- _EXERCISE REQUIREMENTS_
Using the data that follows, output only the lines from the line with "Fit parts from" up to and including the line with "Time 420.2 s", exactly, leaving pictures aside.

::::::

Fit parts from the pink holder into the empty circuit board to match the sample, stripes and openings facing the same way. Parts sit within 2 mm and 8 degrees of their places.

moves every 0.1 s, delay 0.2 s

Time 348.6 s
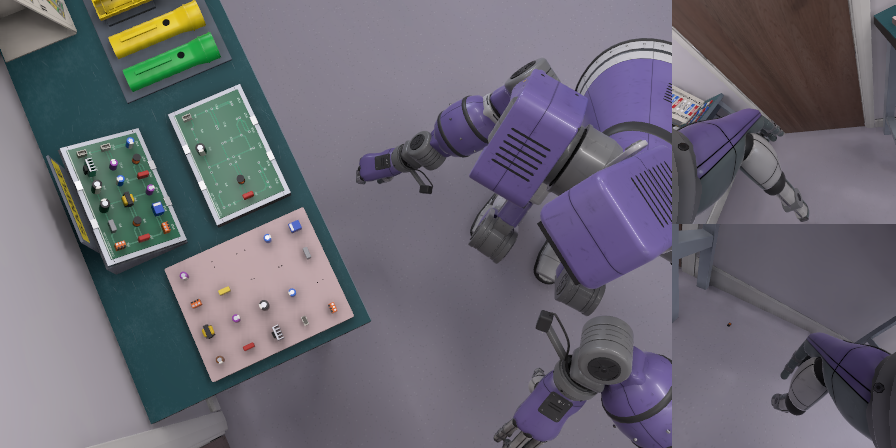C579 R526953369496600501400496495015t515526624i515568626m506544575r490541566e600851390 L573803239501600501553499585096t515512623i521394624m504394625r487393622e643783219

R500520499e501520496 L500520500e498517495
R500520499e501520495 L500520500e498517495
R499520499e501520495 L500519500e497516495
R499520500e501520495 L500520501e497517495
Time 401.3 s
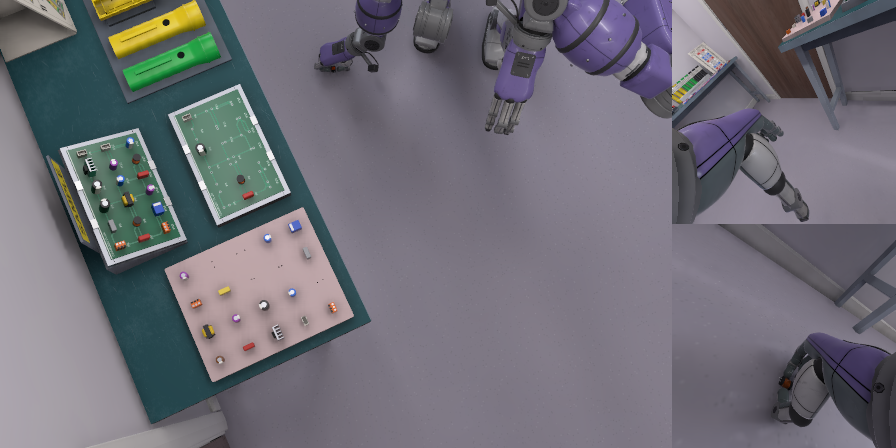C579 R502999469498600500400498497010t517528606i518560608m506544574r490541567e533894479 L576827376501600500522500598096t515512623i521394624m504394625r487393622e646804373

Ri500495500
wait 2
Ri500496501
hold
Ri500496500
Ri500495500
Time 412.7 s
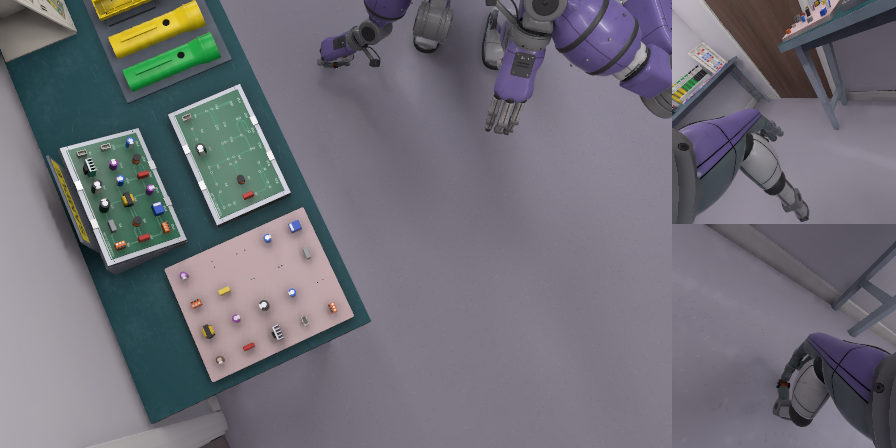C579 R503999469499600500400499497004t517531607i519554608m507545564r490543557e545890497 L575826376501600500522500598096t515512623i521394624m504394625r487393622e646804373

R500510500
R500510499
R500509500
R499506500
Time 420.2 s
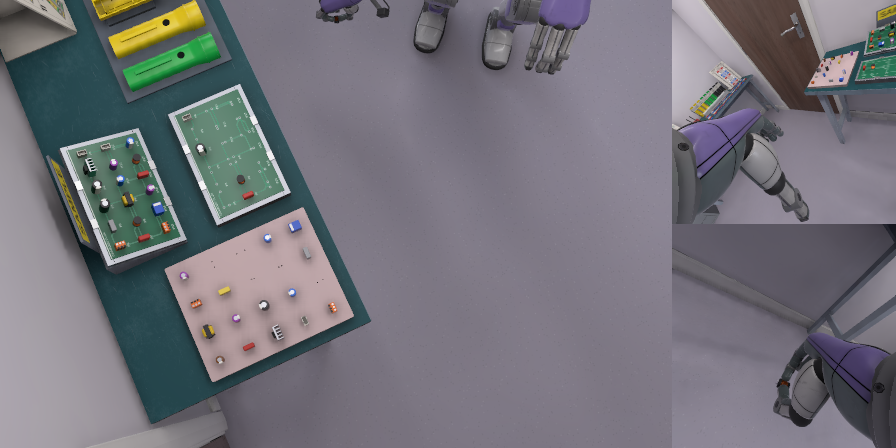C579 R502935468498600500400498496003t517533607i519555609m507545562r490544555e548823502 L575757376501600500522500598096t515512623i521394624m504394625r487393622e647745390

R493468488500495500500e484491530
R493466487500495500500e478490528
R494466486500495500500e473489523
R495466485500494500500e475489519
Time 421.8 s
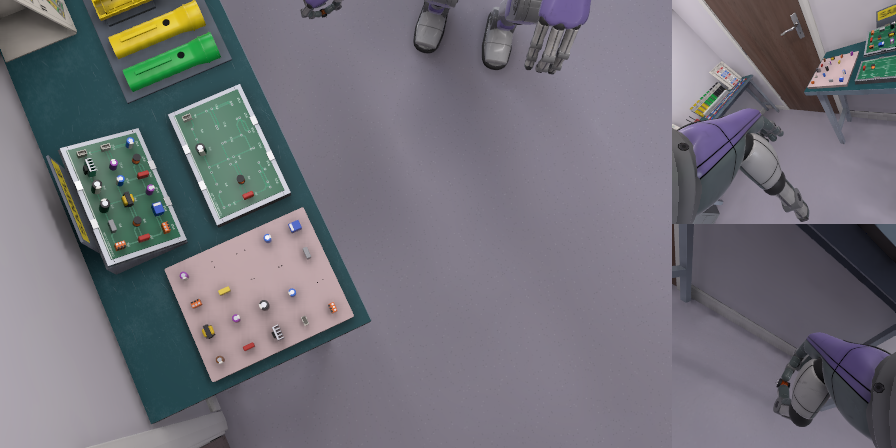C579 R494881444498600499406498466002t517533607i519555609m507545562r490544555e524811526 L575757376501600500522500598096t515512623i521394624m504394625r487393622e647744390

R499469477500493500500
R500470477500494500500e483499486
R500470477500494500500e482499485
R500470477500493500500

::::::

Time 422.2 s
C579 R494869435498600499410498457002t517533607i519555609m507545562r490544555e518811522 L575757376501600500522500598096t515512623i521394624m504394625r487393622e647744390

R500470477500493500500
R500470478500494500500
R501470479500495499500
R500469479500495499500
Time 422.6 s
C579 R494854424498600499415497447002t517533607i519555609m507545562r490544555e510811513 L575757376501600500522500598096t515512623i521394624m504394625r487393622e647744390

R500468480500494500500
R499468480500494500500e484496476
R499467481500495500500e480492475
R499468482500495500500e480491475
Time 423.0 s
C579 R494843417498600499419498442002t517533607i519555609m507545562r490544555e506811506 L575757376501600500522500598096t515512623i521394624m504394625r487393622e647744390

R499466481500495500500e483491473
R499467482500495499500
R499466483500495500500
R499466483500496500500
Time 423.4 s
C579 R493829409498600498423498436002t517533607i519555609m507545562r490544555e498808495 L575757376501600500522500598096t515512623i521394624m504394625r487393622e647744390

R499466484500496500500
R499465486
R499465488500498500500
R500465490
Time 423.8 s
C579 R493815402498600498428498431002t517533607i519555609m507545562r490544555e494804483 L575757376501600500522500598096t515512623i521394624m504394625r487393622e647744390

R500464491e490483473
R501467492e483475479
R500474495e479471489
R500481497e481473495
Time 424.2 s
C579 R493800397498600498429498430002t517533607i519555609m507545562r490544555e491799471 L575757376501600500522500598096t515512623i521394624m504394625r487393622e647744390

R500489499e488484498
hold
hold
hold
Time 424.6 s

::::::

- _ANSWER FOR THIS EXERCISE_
Fit parts from the pink holder into the empty circuit board to match the sample, stripes and openings facing the same way. Parts sit within 2 mm and 8 degrees of their places.

moves every 0.1 s, delay 0.2 s

Time 348.6 s
C579 R526953369496600501400496495015t515526624i515568626m506544575r490541566e600851390 L573803239501600501553499585096t515512623i521394624m504394625r487393622e643783219

R500520499e501520496 L500520500e498517495
R500520499e501520495 L500520500e498517495
R499520499e501520495 L500519500e497516495
R499520500e501520495 L500520501e497517495
Time 401.3 s
C579 R502999469498600500400498497010t517528606i518560608m506544574r490541567e533894479 L576827376501600500522500598096t515512623i521394624m504394625r487393622e646804373

Ri500495500
wait 2
Ri500496501
hold
Ri500496500
Ri500495500
Time 412.7 s
C579 R503999469499600500400499497004t517531607i519554608m507545564r490543557e545890497 L575826376501600500522500598096t515512623i521394624m504394625r487393622e646804373

R500510500
R500510499
R500509500
R499506500
Time 420.2 s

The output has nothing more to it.